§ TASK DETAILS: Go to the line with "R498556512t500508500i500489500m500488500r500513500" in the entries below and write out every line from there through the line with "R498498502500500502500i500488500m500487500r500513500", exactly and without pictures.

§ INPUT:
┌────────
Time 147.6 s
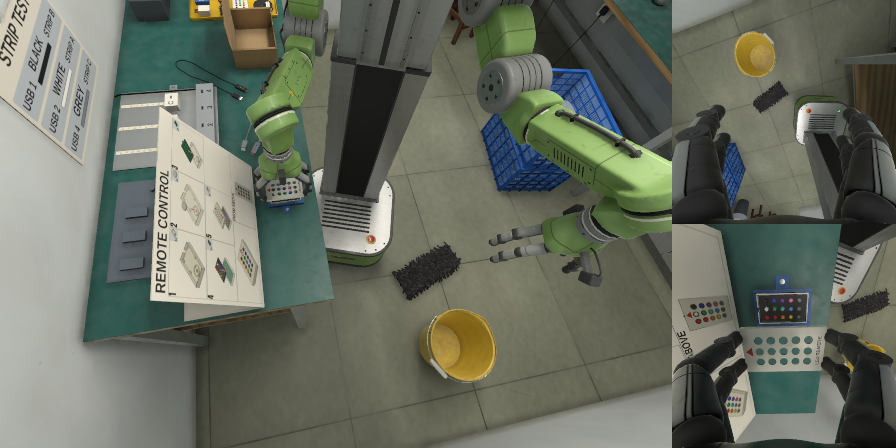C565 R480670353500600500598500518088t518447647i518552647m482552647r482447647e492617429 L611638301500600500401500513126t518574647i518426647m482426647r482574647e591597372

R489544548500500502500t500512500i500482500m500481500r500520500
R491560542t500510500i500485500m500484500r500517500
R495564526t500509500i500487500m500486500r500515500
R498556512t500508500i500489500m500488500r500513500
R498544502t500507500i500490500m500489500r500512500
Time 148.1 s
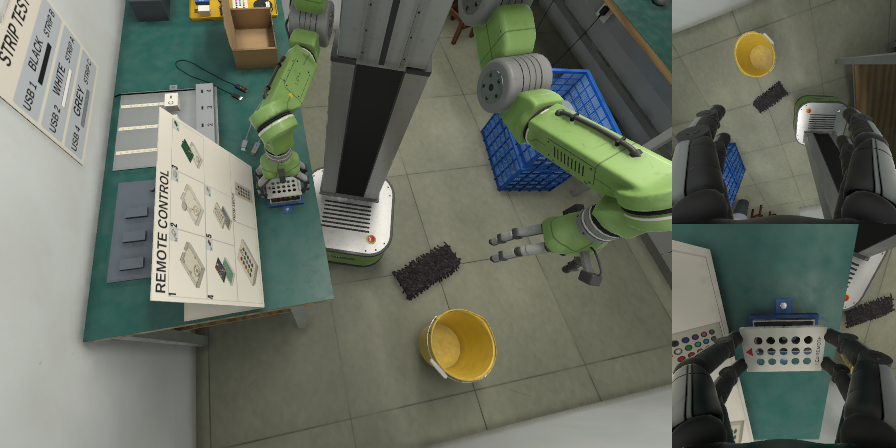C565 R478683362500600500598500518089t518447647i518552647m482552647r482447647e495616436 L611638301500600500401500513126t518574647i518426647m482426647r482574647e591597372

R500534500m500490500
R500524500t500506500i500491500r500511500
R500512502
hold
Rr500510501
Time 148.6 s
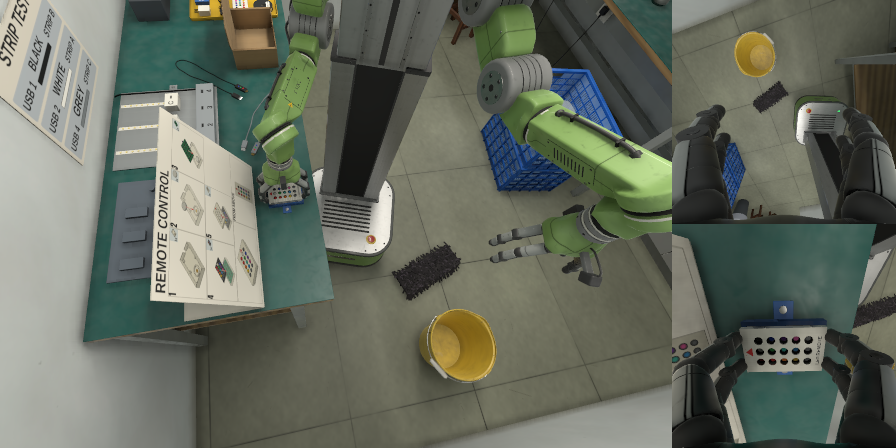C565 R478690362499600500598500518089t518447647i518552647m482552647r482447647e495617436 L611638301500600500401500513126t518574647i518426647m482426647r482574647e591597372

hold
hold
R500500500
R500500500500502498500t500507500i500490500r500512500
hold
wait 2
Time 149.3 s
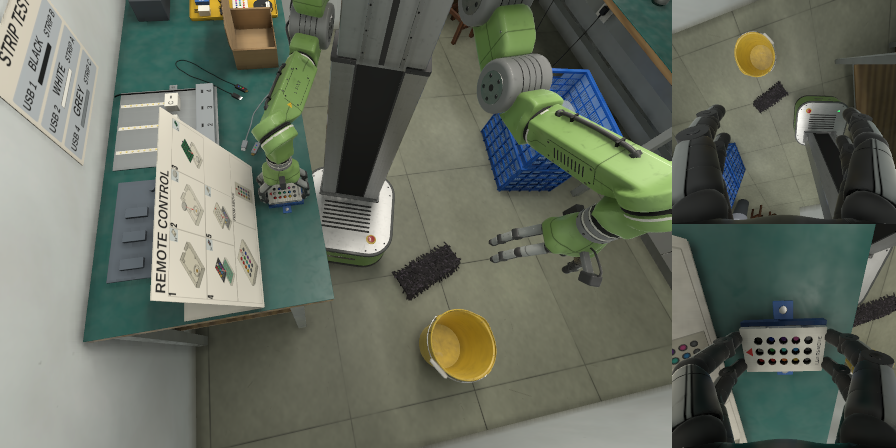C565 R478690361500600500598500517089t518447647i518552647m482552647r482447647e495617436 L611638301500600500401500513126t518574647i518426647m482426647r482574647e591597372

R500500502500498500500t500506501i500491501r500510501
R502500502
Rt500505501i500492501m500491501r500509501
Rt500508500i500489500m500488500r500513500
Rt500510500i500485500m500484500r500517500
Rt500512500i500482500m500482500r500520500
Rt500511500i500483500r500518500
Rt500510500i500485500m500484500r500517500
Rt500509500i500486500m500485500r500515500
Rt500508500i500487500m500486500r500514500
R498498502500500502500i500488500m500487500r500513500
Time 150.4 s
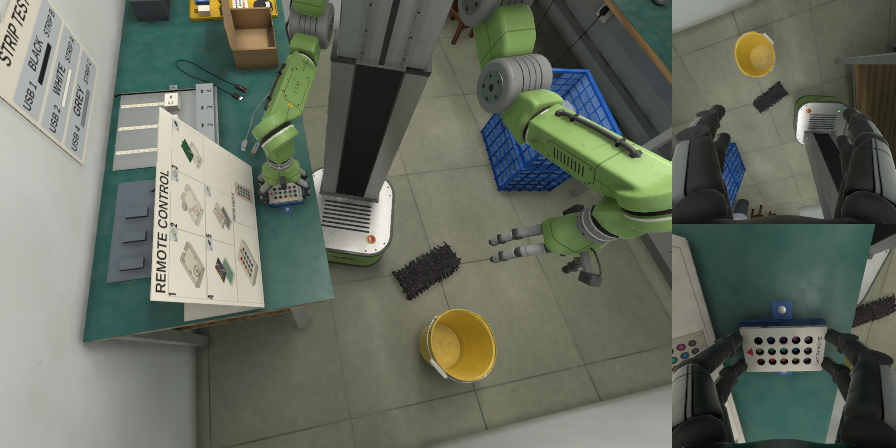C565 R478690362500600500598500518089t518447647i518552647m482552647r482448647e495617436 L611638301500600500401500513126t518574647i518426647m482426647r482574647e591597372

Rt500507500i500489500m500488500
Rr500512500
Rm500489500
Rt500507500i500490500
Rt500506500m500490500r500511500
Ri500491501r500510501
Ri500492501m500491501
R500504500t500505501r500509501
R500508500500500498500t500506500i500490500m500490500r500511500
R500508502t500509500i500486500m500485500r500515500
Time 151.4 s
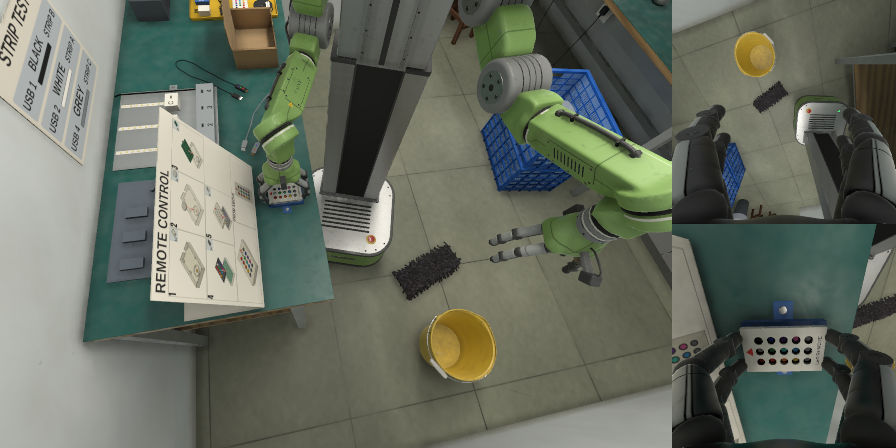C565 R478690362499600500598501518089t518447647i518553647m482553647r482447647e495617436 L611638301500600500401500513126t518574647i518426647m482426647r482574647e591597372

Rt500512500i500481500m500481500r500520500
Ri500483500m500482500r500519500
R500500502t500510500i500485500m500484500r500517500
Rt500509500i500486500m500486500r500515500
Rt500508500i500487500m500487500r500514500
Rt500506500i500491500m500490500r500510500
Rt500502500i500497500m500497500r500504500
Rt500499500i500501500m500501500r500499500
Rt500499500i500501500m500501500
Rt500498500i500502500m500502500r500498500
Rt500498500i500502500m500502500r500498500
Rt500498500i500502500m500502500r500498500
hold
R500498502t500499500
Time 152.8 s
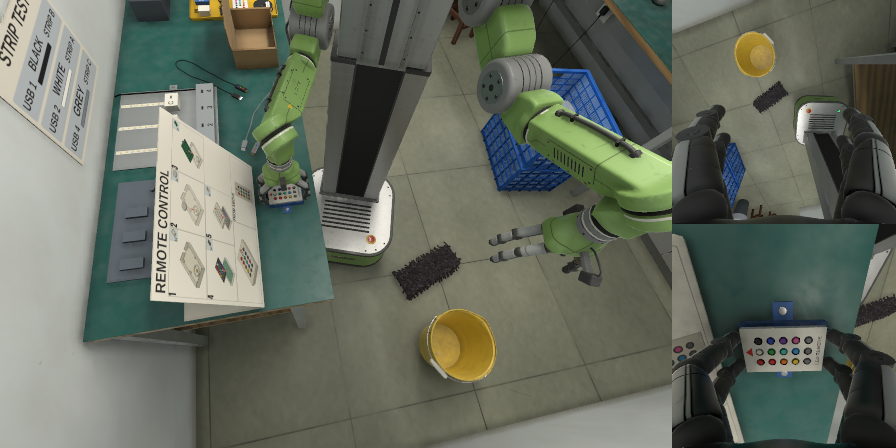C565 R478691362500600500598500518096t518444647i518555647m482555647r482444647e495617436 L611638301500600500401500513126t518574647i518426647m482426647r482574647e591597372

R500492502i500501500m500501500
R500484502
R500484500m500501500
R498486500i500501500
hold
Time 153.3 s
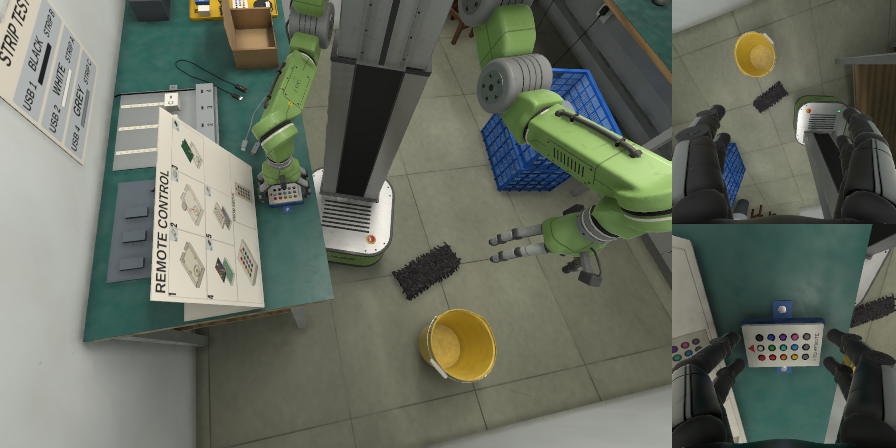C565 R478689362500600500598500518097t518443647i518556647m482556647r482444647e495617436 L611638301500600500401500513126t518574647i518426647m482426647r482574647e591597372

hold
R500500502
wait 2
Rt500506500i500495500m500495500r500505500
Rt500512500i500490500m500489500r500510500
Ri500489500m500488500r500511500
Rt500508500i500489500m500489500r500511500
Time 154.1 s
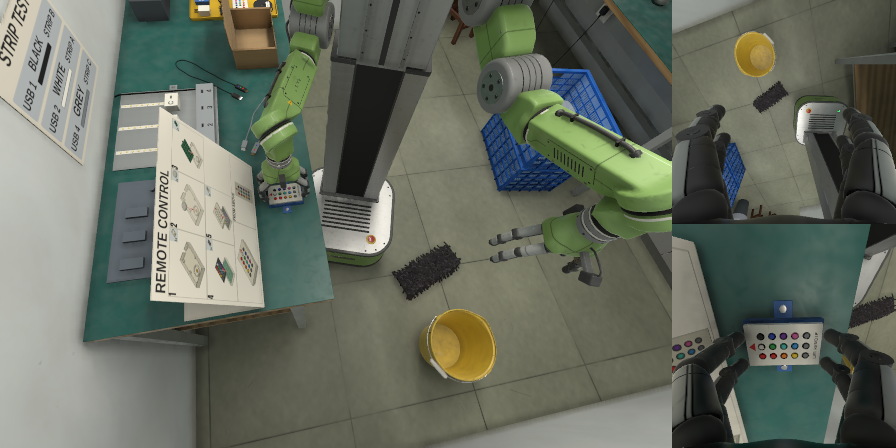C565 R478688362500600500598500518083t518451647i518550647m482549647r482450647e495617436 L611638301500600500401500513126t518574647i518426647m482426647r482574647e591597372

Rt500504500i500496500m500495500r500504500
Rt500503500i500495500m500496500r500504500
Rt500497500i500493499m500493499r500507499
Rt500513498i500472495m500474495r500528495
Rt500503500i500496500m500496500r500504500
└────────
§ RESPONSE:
R498556512t500508500i500489500m500488500r500513500
R498544502t500507500i500490500m500489500r500512500
Time 148.1 s
C565 R478683362500600500598500518089t518447647i518552647m482552647r482447647e495616436 L611638301500600500401500513126t518574647i518426647m482426647r482574647e591597372

R500534500m500490500
R500524500t500506500i500491500r500511500
R500512502
hold
Rr500510501
Time 148.6 s
C565 R478690362499600500598500518089t518447647i518552647m482552647r482447647e495617436 L611638301500600500401500513126t518574647i518426647m482426647r482574647e591597372

hold
hold
R500500500
R500500500500502498500t500507500i500490500r500512500
hold
wait 2
Time 149.3 s
C565 R478690361500600500598500517089t518447647i518552647m482552647r482447647e495617436 L611638301500600500401500513126t518574647i518426647m482426647r482574647e591597372

R500500502500498500500t500506501i500491501r500510501
R502500502
Rt500505501i500492501m500491501r500509501
Rt500508500i500489500m500488500r500513500
Rt500510500i500485500m500484500r500517500
Rt500512500i500482500m500482500r500520500
Rt500511500i500483500r500518500
Rt500510500i500485500m500484500r500517500
Rt500509500i500486500m500485500r500515500
Rt500508500i500487500m500486500r500514500
R498498502500500502500i500488500m500487500r500513500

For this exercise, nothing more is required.